Regardless of which type of disaster recovery situation there is, you should contact AWS immediately, understanding if this is an outage for 1 hour or 1 month will dictate the next steps to take.
If the issue is across all accounts, login to the Modernisation Platform account, and raise the highest level severity ticket, whilst also engaging with our AWS representative in the
#ext-aws
channel.If this issue is in one account, login to that account, and raise the highest level severity ticket if production, and also engaging with our AWS representative in the
#ext-aws
channel.If this occurs during working hours, create a huddle / meet and follow the escalation process outlined below.
If this occurs outside of working hours, because of the complexity of the DR process we will not attempt to initiate DR out of hours, rather to wait until the next working day. Steps still can be taken to prepare for this however, which can be followed below.
Internal Escalation
Once AWS have been contacted, and a ticket has been raised, please esclate to the following people.

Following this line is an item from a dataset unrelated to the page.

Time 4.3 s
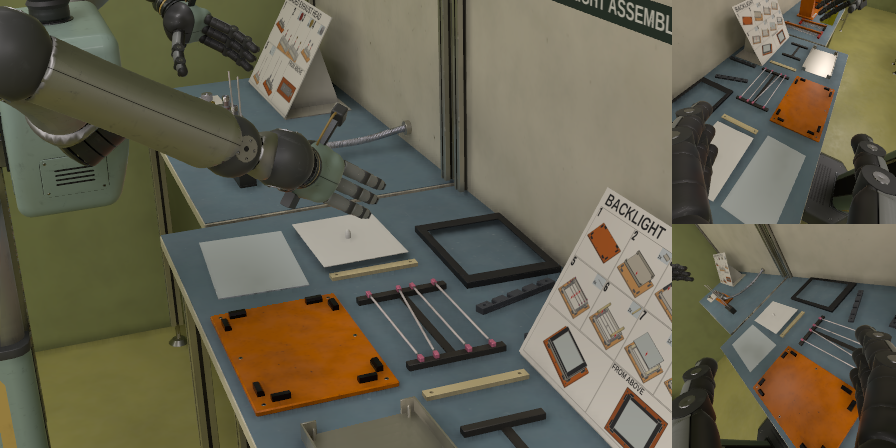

- Modernisation Platform Product Manager - Simon Pledger
- Hosting Service Owner - Sean Privett
- Deputy Director / Head of Platforms and Architecture - Martyn Inglis
- Digital Director - Kamal Bal
Inform the following channels of the situation and put forward a contactable member of staff from our team.
#ask-modernisation-platform
#modernisation-platform
#modernisation-platform-updates
Following this process.
Disaster Recovery Types
Let’s work the problem, people. Let’s not make things worse by guessing.
- London has been lost but no services need to migrate. Click here.
- London has been lost, and all services need to migrate. Click here.
- Loss of a single account. Click here.
London has been lost but returning soon.
Getting a decision
Once a ticket has been raised with AWS, and we have engaged with them and have total confirmation that the infrastructure will be returning within X number of minutes or hours, we will need to pass this information on for an informed decision to be made above.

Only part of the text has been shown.